After all her years at the factory, Helser has never seen a controversy like the one enveloping the N.F.L. now. According to reports by ESPN and others, the N.F.L. found that 11 of the New England Deflatriots’ 12 game balls were underinflated during their rout of the Indianapolis Colts on Sunday in the A.F.C. championship game. The balls were approved by a referee before the game but were checked again at halftime. They were reinflated after they were found to have lost about two pounds per square inch of pressure.
The scandal, which some have called Deflategate, has caused some to wonder how and when the balls were deflated after they met the N.F.L.’s exacting specifications and were shipped from the Wilson factory here.

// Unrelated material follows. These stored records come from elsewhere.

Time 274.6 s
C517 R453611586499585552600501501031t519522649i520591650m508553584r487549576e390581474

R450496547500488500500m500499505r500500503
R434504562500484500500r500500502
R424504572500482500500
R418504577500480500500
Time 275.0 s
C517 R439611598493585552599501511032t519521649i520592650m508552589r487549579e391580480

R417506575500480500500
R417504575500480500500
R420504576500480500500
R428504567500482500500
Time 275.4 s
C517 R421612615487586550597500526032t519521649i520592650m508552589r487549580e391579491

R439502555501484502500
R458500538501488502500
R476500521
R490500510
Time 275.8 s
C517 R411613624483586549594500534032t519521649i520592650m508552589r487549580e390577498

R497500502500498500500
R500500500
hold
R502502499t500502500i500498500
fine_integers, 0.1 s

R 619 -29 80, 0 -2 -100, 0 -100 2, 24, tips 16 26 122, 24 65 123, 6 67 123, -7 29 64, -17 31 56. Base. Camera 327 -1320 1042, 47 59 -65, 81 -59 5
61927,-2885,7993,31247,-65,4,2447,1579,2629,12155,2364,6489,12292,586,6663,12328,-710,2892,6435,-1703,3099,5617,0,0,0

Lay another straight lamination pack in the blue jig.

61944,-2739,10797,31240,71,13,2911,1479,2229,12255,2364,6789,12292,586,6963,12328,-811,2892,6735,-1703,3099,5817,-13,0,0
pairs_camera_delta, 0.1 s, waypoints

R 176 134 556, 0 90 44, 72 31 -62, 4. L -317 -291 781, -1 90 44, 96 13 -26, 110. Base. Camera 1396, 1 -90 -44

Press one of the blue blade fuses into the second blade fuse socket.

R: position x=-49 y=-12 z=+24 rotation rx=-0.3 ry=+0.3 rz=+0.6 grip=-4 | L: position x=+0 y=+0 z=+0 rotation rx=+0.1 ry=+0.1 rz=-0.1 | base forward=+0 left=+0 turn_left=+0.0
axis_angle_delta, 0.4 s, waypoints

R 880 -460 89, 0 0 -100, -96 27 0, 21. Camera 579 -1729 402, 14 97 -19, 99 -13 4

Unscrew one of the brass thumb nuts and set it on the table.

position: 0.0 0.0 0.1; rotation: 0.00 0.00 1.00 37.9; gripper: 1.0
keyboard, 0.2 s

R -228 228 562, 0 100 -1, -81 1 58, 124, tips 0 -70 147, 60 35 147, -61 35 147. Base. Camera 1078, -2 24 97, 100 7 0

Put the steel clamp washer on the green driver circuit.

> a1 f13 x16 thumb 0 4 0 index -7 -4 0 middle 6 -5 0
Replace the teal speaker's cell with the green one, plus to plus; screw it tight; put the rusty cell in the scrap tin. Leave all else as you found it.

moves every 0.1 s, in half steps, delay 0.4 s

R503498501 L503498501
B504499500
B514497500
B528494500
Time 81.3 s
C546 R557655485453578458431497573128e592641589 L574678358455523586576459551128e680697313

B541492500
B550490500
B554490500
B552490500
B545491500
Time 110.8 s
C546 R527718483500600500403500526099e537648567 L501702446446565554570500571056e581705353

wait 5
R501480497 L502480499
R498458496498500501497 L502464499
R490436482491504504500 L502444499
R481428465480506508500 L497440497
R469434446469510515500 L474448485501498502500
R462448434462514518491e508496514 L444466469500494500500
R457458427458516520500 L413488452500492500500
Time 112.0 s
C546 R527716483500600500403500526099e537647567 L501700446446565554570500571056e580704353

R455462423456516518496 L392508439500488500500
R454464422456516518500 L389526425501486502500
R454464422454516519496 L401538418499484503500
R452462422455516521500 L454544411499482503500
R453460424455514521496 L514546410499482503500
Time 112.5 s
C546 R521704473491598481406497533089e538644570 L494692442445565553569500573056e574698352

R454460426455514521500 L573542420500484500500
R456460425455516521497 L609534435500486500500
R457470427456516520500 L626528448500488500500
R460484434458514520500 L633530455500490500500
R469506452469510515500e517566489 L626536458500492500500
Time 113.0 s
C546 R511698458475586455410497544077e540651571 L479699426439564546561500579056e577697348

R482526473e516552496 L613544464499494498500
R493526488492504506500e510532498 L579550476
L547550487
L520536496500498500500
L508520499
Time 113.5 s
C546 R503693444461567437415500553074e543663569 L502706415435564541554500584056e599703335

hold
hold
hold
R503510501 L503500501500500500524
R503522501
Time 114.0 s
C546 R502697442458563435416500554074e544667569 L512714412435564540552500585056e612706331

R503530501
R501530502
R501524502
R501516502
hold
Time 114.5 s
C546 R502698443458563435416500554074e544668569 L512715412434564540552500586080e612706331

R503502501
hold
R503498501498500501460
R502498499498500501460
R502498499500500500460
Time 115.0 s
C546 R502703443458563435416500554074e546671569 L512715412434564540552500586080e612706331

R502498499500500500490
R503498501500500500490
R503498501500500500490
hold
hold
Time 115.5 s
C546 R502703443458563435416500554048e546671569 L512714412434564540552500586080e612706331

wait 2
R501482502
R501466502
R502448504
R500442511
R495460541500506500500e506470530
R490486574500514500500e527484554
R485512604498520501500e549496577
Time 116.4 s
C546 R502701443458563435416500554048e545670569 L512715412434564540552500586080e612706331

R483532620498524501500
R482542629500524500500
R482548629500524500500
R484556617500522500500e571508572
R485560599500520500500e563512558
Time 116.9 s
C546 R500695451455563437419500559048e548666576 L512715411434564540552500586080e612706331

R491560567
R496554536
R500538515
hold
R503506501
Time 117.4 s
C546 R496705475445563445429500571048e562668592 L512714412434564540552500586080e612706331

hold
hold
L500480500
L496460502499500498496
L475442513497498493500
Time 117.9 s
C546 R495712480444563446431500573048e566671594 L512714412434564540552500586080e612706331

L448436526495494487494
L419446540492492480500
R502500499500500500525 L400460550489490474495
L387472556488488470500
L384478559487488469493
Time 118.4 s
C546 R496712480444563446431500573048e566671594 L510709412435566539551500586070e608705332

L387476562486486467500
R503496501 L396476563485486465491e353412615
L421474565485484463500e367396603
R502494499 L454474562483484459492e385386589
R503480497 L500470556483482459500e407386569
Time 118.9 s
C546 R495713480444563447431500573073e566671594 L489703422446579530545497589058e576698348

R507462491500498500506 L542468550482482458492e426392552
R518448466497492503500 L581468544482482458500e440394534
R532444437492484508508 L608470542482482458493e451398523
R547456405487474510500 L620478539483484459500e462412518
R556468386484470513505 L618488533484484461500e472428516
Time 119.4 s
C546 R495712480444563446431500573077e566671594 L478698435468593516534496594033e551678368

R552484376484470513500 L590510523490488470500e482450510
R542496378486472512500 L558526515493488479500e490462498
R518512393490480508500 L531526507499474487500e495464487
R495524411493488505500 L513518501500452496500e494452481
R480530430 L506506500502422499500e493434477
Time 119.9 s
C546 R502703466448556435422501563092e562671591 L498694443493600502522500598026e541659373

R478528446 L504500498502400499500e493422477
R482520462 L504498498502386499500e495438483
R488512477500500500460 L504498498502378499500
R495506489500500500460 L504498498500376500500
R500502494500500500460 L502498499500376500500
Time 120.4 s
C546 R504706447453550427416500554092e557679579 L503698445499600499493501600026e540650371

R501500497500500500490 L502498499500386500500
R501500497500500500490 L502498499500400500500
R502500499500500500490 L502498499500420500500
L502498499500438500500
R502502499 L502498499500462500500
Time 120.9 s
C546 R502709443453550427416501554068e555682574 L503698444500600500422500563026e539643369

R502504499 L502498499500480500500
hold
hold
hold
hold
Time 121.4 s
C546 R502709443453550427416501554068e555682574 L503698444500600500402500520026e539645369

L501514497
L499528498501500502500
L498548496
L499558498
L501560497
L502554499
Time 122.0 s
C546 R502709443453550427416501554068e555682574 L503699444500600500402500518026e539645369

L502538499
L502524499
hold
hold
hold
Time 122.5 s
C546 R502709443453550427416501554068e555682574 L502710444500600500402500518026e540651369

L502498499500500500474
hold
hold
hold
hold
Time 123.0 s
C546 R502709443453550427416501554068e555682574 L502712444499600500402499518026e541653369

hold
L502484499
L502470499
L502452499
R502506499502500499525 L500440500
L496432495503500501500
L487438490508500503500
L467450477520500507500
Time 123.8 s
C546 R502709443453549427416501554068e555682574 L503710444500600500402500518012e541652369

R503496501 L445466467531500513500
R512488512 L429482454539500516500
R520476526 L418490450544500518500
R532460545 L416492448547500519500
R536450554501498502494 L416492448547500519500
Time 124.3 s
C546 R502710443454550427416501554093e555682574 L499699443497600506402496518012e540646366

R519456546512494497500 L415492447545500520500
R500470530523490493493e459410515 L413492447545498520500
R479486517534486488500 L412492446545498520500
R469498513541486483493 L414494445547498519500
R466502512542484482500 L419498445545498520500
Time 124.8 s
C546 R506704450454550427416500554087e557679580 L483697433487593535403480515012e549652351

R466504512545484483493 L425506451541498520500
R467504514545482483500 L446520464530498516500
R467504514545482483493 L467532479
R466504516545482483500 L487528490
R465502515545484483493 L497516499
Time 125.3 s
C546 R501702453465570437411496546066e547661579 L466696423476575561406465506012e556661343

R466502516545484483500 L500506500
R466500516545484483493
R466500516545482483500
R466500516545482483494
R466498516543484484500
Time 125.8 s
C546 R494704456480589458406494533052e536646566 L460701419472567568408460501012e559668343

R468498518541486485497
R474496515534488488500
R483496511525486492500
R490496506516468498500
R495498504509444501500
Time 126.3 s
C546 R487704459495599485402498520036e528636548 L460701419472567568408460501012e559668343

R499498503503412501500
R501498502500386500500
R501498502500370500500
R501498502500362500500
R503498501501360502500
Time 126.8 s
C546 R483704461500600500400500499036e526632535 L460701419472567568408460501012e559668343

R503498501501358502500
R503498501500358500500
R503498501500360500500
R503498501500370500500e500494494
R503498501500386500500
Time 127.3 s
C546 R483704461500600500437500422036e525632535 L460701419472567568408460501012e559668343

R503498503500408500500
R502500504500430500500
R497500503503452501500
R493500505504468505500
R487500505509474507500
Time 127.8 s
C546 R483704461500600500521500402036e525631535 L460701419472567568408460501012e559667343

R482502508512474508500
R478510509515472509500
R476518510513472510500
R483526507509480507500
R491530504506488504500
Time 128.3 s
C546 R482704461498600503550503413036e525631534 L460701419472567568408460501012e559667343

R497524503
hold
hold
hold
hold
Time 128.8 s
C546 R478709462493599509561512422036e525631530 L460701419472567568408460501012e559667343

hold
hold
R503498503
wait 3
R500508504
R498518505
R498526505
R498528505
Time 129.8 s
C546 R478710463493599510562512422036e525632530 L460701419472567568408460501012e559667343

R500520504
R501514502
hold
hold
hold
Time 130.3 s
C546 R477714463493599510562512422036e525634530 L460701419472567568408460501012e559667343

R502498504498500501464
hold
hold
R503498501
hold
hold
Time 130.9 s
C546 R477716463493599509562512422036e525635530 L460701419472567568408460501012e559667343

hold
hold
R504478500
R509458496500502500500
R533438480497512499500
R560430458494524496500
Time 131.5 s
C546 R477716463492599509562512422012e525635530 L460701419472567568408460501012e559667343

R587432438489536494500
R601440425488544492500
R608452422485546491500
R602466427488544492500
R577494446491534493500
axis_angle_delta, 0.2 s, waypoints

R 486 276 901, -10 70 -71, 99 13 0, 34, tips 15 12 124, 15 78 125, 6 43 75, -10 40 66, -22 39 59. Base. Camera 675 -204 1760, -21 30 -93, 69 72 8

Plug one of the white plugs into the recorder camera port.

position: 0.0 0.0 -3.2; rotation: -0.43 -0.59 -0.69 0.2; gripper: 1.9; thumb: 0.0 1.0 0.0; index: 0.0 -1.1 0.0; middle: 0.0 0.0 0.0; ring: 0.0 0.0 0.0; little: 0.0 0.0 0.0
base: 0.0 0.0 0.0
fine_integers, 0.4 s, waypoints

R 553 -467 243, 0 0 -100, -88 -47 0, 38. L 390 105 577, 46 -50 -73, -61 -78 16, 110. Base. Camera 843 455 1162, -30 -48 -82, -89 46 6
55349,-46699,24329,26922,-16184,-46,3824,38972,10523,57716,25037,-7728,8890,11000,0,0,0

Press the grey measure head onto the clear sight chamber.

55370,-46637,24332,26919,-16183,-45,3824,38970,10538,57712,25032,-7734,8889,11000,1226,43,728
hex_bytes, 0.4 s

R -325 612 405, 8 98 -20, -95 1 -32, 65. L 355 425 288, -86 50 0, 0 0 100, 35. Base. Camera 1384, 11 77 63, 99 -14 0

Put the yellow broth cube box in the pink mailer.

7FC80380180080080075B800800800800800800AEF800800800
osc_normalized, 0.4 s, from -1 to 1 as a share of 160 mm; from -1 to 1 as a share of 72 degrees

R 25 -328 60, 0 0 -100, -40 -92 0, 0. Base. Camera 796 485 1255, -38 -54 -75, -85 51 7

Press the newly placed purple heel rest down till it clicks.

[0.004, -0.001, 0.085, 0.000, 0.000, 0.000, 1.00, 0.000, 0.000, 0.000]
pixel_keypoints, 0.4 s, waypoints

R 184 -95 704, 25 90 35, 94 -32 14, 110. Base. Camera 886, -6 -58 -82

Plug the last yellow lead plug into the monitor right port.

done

Helser said the Wilson employees had done their jobs.
“When it leaves our factory, they may have trouble with a bladder every once in a while with losing some air,” she said. “But when they have 11 out of 12 balls losing air, it’s not Wilson’s fault. I’m sure when it left our factory here in Ada, it was as good as it could be.”
Despite reports that the cold weather or a player spiking the ball might have led to the deflation, the only way to remove that much air that quickly would be to put a needle in the valve and to let the air seep out, said Kevin Murphy, who runs the American football division at Wilson.
Wilson, he said, goes to great lengths to ensure the N.F.L. balls do not leak, even in extreme heat or cold. Every ball has a special three-ply urethane bladder inside, and during production, the balls are filled with 100 pounds of air pressure and then deflated to 13 pounds, the amount required for game balls.
Michael Signora, a spokesman for the league, said the N.F.L. was “continuing our review and will provide information as soon as possible.” To the 130 workers in the Wilson factory, the scandal may as well be occurring in a distant universe. In their low-slung factory the size of a big-box store, they use production techniques refined over decades to eliminate imperfections and meet the league’s exacting specifications. And once the balls are shipped to teams, the workers cannot control what is done to them.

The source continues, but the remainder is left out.